New club combines exercise, dance and fun
2/10/2006 2:52:02 PM
LYNCHBURG – Who knew belly dancing could make such a splash in Lynchburg?
Jemila Raks, the belly dancing club at R-MWC, has turned into one of the more popular activities for students.
The club was formed by sophomores Emily Miller and Denise Sewell in the spring of 2005.
After becoming an official campus organization in April 2005, Jemila Raks began recruiting members. There are currently more than 30 active members.
“I joined because I wanted to be active in a fun way,” said sophomore Kristen Fort. "My previous experience comes only from a belly dancing video.”
Belly dancing is actually a western term describing baladi, an Egyptian style of dance where the stomach is isolated and a variety of dance-like, ethereal movements are made.
Belly dancing has made its mark in the past few years, becoming extremely popular across the United States.
Miller and Sewell became interested in belly dancing around 2004. Both have taken classes and learned from observation.
Miller, who is from Dallas, has performed before an audience and has won an amateur belly dancing competition.
A Georgia native, Sewell has also participated in performances, dancing in venues such as Middle Eastern restaurants around her hometown.
In addition to the session taught by Sewell and Miller on Wednesday nights, they also employ the help of a specialist, Lavina Damrell.
“I love having the specialty teacher Lavina,” said freshman Maria Lugo. ”It really helps me to learn different belly dancing skills that I don't learn each week,”
Damrell focuses on tribal style and slow, graceful movements.

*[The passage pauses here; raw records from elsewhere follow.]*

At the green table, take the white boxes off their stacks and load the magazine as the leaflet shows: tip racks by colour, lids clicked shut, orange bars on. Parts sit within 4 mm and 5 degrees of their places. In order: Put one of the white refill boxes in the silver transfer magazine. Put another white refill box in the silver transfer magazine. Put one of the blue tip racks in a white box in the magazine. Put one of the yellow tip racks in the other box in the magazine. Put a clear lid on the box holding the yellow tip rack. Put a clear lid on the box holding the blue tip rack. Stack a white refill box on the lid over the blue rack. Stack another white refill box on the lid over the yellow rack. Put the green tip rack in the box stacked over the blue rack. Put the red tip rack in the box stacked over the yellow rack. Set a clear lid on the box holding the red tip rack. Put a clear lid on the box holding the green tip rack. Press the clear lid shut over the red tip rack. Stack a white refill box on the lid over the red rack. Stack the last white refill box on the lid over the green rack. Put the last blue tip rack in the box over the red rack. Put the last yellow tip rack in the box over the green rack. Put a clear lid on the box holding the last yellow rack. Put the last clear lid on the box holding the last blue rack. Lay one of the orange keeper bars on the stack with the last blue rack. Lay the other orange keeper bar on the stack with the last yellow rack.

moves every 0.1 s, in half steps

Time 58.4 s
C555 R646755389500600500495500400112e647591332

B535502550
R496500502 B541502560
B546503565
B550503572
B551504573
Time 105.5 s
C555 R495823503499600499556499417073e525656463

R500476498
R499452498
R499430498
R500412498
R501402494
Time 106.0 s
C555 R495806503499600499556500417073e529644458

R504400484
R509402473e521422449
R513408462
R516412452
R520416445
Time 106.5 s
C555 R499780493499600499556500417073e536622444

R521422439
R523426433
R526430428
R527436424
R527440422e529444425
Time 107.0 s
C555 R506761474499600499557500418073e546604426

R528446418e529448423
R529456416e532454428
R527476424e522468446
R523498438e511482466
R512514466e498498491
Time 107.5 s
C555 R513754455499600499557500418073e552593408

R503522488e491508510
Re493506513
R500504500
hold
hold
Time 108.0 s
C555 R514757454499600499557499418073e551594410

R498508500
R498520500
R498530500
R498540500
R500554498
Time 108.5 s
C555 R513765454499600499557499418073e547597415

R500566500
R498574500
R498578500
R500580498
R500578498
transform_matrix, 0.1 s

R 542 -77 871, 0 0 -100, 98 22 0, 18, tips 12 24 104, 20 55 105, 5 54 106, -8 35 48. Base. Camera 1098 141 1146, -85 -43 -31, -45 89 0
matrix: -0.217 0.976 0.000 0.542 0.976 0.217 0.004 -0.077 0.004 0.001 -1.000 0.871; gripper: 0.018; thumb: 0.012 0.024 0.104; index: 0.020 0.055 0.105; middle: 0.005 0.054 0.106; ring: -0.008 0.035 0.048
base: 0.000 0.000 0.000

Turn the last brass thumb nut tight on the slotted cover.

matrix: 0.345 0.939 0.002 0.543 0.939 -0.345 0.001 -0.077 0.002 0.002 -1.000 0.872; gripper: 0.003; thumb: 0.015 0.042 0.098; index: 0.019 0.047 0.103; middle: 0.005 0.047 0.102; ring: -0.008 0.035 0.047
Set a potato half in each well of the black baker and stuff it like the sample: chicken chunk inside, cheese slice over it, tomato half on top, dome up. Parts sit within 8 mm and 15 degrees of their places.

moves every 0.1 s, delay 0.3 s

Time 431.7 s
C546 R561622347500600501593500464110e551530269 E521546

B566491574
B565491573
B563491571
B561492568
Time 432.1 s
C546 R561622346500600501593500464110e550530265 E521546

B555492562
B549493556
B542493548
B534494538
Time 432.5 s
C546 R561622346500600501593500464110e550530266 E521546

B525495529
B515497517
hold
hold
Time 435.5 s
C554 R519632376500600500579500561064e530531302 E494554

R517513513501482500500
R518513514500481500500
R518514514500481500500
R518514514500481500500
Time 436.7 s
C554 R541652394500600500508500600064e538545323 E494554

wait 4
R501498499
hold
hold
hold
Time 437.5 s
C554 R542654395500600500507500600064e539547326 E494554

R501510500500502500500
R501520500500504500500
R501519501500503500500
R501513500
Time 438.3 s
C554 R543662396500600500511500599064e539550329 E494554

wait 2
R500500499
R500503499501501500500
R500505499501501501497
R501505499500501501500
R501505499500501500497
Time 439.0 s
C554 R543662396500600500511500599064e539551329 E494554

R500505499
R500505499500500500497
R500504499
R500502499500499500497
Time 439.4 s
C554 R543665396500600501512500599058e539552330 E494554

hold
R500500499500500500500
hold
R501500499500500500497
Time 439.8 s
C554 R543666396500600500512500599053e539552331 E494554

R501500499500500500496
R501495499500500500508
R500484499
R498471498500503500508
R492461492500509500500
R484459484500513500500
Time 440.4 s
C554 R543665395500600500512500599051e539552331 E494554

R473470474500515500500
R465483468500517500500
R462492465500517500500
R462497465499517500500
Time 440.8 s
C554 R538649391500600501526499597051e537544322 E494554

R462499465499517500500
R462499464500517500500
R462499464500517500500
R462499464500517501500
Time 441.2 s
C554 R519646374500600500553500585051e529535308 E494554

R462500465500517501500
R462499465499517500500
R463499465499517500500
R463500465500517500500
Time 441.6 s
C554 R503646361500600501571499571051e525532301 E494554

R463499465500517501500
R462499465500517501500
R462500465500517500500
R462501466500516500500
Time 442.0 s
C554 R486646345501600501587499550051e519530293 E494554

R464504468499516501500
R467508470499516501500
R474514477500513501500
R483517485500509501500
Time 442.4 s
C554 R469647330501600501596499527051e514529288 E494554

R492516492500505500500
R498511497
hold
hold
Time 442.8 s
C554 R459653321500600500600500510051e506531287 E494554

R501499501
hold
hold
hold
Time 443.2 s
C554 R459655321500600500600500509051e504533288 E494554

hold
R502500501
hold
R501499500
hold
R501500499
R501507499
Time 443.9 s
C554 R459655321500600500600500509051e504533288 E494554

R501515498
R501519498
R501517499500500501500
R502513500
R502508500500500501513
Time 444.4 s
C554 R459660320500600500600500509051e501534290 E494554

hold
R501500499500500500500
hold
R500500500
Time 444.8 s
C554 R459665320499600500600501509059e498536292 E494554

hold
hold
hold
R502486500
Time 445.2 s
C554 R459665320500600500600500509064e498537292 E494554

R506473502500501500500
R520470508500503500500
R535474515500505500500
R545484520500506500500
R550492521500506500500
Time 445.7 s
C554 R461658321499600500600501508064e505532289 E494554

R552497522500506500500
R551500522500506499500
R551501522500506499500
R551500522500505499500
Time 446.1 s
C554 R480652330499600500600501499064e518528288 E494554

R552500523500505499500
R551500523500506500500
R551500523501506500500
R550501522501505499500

Like Miller and Sewell, Damrell’s knowledge of belly dancing comes from both a mixture of formal instruction, experimenting and informal observation.
“I had a friend whose mother was an Armenian from Syria/Lebanon and knew how to (belly dance), so she taught all her daughters, who in turn taught me,” Damrell said.
Last fall, Jemila Raks put on a student-run performance, the “first annual R-MWC Belly Dancing Hafla.”
Students of all skill levels participated in the event.
“The instructors really are dedicated teachers and their talents prove that almost anyone can learn to belly dance. I had a great time with the Hafla,” said freshman Kandace Marie Allen.
Jemila Raks has other plans for the future, including a Belly Dance Competition and a trip to see the Belly Dance Superstars perform.
The classes are held every Wednesday at 7 p.m.